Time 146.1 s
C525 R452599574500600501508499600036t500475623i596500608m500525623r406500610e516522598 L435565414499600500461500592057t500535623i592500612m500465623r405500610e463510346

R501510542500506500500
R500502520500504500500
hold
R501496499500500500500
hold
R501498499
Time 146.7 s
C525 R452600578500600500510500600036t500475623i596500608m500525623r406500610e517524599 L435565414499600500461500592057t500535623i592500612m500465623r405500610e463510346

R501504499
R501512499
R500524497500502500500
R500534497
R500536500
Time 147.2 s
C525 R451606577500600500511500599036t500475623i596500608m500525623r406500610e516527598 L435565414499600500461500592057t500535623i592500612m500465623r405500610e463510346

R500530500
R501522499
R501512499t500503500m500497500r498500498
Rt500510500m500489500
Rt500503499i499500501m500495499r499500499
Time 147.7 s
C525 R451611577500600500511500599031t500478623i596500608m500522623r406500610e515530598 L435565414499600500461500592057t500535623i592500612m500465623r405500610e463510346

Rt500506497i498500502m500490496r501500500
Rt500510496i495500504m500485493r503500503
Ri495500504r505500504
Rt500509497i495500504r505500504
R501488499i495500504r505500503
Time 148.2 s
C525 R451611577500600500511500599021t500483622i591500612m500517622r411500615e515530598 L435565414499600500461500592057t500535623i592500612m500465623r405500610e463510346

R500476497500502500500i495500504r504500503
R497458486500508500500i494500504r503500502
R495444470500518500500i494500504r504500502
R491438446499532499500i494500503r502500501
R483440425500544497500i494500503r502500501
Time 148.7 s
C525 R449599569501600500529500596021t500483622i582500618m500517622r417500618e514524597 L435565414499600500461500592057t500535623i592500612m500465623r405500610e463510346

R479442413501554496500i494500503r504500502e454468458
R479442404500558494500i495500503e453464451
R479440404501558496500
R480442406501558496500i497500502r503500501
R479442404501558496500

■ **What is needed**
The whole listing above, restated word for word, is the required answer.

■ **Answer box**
Time 146.1 s
C525 R452599574500600501508499600036t500475623i596500608m500525623r406500610e516522598 L435565414499600500461500592057t500535623i592500612m500465623r405500610e463510346

R501510542500506500500
R500502520500504500500
hold
R501496499500500500500
hold
R501498499
Time 146.7 s
C525 R452600578500600500510500600036t500475623i596500608m500525623r406500610e517524599 L435565414499600500461500592057t500535623i592500612m500465623r405500610e463510346

R501504499
R501512499
R500524497500502500500
R500534497
R500536500
Time 147.2 s
C525 R451606577500600500511500599036t500475623i596500608m500525623r406500610e516527598 L435565414499600500461500592057t500535623i592500612m500465623r405500610e463510346

R500530500
R501522499
R501512499t500503500m500497500r498500498
Rt500510500m500489500
Rt500503499i499500501m500495499r499500499
Time 147.7 s
C525 R451611577500600500511500599031t500478623i596500608m500522623r406500610e515530598 L435565414499600500461500592057t500535623i592500612m500465623r405500610e463510346

Rt500506497i498500502m500490496r501500500
Rt500510496i495500504m500485493r503500503
Ri495500504r505500504
Rt500509497i495500504r505500504
R501488499i495500504r505500503
Time 148.2 s
C525 R451611577500600500511500599021t500483622i591500612m500517622r411500615e515530598 L435565414499600500461500592057t500535623i592500612m500465623r405500610e463510346

R500476497500502500500i495500504r504500503
R497458486500508500500i494500504r503500502
R495444470500518500500i494500504r504500502
R491438446499532499500i494500503r502500501
R483440425500544497500i494500503r502500501
Time 148.7 s
C525 R449599569501600500529500596021t500483622i582500618m500517622r417500618e514524597 L435565414499600500461500592057t500535623i592500612m500465623r405500610e463510346

R479442413501554496500i494500503r504500502e454468458
R479442404500558494500i495500503e453464451
R479440404501558496500
R480442406501558496500i497500502r503500501
R479442404501558496500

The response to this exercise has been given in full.